Очень, - ответил сосед с чрезвычайною готовностью, - и заметьте, это еще оттепель. Что ж, если бы мороз? Я даже не думал, что у нас так холодно. Отвык.

Из-за границы что ль?

Да, из Швейцарии.

Фью! Эк ведь вас!..

Черноволосый присвистнул и захохотал.

Завязался разговор. Готовность белокурого молодого человека в швейцарском плаще отвечать на все вопросы своего черномазого соседа была удивительная и без всякого подозрения совершенной небрежности, неуместности и праздности иных вопросов. Отвечая, он объявил, между прочим, что действительно долго не был в России, слишком четыре года, что отправлен был за границу по болезни, по какой-то странной нервной болезни, в роде падучей или Виттовой пляски, каких-то дрожаний и судорог. Слушая его, черномазый несколько раз усмехался; особенно засмеялся он, когда на вопрос: "что же, вылечили?" - белокурый отвечал, что "нет, не вылечили".

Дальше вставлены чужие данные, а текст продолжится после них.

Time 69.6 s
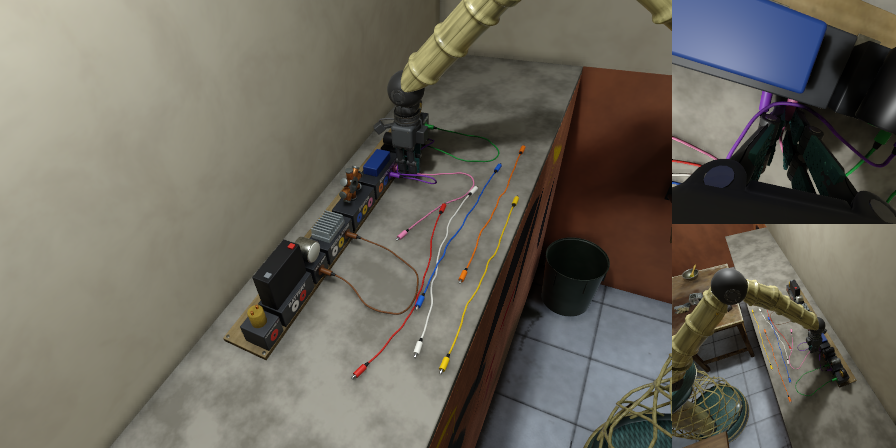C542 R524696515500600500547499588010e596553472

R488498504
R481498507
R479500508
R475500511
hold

Хе! Денег что, должно быть, даром переплатили, а мы-то им здесь верим, - язвительно заметил черномазый.

Истинная правда! - ввязался в разговор один сидевший рядом и дурно одетый господин, нечто в роде закорузлого в подьячестве чиновника, лет сорока, сильного сложения, с красным носом и угреватым лицом: - истинная правда-с, только все русские силы даром к себе переводят!

О, как вы в моем случае ошибаетесь, - подхватил швейцарский пациент, тихим и примиряющим голосом; - конечно, я спорить не могу, потому что всего не знаю, но мой доктор мне из своих последних еще на дорогу сюда дал, да два почти года там на свой счет содержал.

Что ж, некому платить что ли было? - спросил черномазый.

Да, господин Павлищев, который меня там содержал, два года назад помер; я писал потом сюда генеральше Епанчиной, моей дальней родственнице, но ответа не получил. Так с тем и приехал.

Куда же приехали-то?

То-есть, где остановлюсь?.. Да не знаю еще, право… так…

Не решились еще?

И оба слушателя снова захохотали.

И небось в этом узелке вся ваша суть заключается? - спросил черномазый.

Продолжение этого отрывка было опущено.